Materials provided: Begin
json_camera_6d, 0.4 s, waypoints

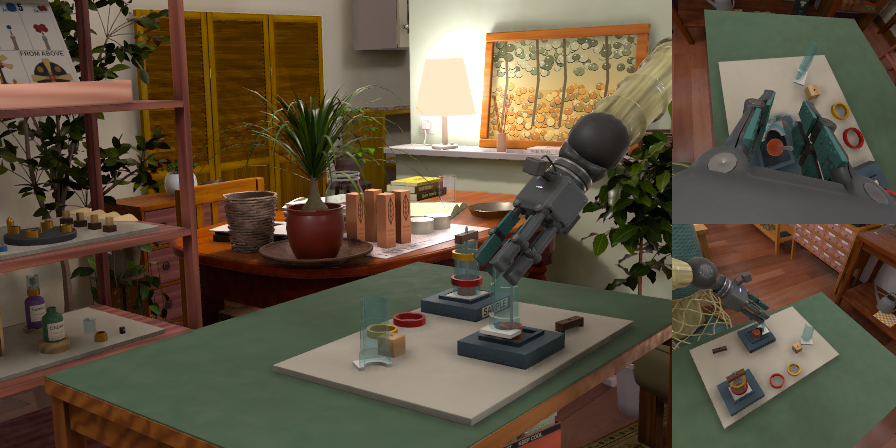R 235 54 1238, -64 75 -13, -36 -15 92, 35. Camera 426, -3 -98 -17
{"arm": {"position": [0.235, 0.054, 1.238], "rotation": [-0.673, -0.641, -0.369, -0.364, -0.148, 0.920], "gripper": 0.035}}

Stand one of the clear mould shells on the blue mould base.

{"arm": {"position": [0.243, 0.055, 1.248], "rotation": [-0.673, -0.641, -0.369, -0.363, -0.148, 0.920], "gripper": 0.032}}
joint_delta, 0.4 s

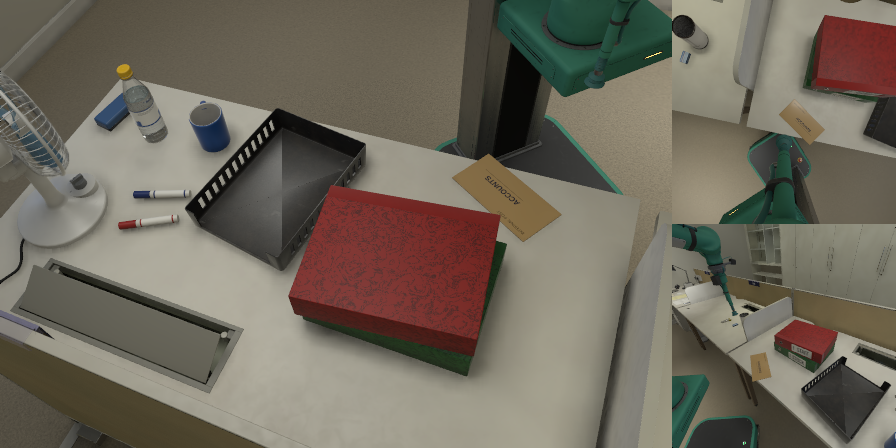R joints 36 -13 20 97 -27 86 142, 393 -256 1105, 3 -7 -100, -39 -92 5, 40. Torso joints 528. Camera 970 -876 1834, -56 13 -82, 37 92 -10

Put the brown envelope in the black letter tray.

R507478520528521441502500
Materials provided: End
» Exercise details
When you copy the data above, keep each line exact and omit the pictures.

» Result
json_camera_6d, 0.4 s, waypoints

R 235 54 1238, -64 75 -13, -36 -15 92, 35. Camera 426, -3 -98 -17
{"arm": {"position": [0.235, 0.054, 1.238], "rotation": [-0.673, -0.641, -0.369, -0.364, -0.148, 0.920], "gripper": 0.035}}

Stand one of the clear mould shells on the blue mould base.

{"arm": {"position": [0.243, 0.055, 1.248], "rotation": [-0.673, -0.641, -0.369, -0.363, -0.148, 0.920], "gripper": 0.032}}
joint_delta, 0.4 s

R joints 36 -13 20 97 -27 86 142, 393 -256 1105, 3 -7 -100, -39 -92 5, 40. Torso joints 528. Camera 970 -876 1834, -56 13 -82, 37 92 -10

Put the brown envelope in the black letter tray.

R507478520528521441502500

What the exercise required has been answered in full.